My goal for this blog was to enlighten the public about Reactive Attachment Disorder and the challenges parents face when parenting a child with this disorder. I think I need to rewrite my blog goals because I foresee myself writing a lot more about FASD than RAD in the coming months and years. I found this incredible FASD training on youtube and my eyes have been opened to the responsibilities that are before people who are raising children with FASD. I want to share a few highlights I got from listening to this training, it is almost 2 hours long and a good deal of it was statistics and facts about FASD and those who are affected by it.

- Parents will be frustrated when attempting to parent children with FASD and for good reason as it is a lot of work caring for a child with a disability as complex as FASD (These families often look a bit crazy to the outside world) So glad to finally have a valid excuse. :)

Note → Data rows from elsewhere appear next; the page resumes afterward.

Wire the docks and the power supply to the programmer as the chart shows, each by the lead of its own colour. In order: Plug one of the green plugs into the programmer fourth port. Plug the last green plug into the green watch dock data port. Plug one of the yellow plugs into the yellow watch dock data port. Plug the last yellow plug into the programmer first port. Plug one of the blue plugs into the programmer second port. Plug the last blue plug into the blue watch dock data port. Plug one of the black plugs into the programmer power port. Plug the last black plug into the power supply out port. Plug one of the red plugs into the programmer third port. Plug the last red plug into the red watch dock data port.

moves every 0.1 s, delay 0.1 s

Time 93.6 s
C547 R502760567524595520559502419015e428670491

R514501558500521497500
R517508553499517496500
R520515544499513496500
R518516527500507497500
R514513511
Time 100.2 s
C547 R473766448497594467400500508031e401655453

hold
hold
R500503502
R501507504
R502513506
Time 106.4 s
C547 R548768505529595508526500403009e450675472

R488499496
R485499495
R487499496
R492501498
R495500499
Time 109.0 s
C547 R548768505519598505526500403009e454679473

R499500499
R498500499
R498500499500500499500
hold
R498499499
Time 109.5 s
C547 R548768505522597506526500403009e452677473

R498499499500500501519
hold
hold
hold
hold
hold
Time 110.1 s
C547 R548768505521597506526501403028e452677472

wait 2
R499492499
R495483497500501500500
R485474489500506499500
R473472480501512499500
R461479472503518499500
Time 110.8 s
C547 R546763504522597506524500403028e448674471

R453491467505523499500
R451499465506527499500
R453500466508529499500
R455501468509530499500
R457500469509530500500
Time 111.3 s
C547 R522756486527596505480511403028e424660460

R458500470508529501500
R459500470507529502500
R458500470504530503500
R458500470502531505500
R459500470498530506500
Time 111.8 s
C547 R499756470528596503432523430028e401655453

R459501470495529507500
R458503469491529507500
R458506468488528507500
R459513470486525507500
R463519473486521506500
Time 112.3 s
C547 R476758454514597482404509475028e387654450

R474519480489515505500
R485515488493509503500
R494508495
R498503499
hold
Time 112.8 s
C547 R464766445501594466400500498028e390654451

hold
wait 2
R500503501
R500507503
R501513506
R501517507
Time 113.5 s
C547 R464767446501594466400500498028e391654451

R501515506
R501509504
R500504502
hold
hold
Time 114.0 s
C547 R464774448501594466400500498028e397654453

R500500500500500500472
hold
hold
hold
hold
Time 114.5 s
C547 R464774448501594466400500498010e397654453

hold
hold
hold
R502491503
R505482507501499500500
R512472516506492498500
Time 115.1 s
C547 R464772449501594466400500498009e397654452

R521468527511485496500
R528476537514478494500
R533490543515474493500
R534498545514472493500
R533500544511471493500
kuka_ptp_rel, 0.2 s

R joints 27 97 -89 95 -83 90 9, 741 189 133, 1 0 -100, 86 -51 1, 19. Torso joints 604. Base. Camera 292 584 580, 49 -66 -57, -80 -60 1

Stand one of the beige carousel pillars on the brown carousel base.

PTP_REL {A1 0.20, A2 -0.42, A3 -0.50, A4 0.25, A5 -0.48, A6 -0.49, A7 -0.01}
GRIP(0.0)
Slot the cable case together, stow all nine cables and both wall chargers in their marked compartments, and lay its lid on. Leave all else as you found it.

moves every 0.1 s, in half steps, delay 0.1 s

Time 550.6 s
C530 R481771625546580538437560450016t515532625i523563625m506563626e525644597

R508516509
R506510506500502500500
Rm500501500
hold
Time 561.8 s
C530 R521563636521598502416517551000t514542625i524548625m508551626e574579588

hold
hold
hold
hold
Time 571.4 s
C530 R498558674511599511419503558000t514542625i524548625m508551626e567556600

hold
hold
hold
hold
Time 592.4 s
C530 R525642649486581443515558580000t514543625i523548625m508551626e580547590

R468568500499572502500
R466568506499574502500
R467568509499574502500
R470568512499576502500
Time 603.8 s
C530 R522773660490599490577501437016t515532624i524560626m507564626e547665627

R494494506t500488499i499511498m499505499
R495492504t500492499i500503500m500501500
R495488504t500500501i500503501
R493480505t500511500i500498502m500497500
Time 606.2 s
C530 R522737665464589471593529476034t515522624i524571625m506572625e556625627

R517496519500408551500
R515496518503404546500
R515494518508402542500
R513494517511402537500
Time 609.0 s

SUPPORT FOR THOSE PARENTING FASD CHILDREN
-primary diagnosis
-ongoing support for coping
-respite even when not asked for
-therapy for grief/loss work at many stages of development
-a case manager
-clarity of expectations for the child
-connection to other caregivers

-getting a diagnosis for a child we suspect has been prenatally exposed to alcohol is not optional

-we owe our children the privilege of having a diagnosis

-having FASD can be catastrophic without support

POSSIBLE PRIMARY DISABILITIES FOR THOSE AFFECTED BY FASD
-auditory memory impairments for verbal recall
-decreased verbal and nonverbal fluency
-information processing disorder
-learning impairments
-impaired visual/hearing
-impaired motor development
-behavioral impairments
-impulsivity

Primary disabilities are what come with the territory of of having been exposed to alcohol

POSSIBLE SECONDARY DISABILITIES
-mental health problems (could also be a primary disability)
-disrupted school experiences
-trouble with the law
-need for confinement
-abuse of alcohol and other substances
-having children they are unable to care for
-problems with employment
-homelessness 
-lack of consistent ability to meet their needs

The above list is why parents and children affected by FASD need a plan. Without an expectation of what is coming next developmentally and behaviorally, the family is left adrift. When a plan is made, we can work on creating the environment the child needs ahead of time thus being ahead of the game versus scrambling to catch up. A plan will also keep the child safe as children with FASD are at high risk for unsafe behavior/addictions and the like.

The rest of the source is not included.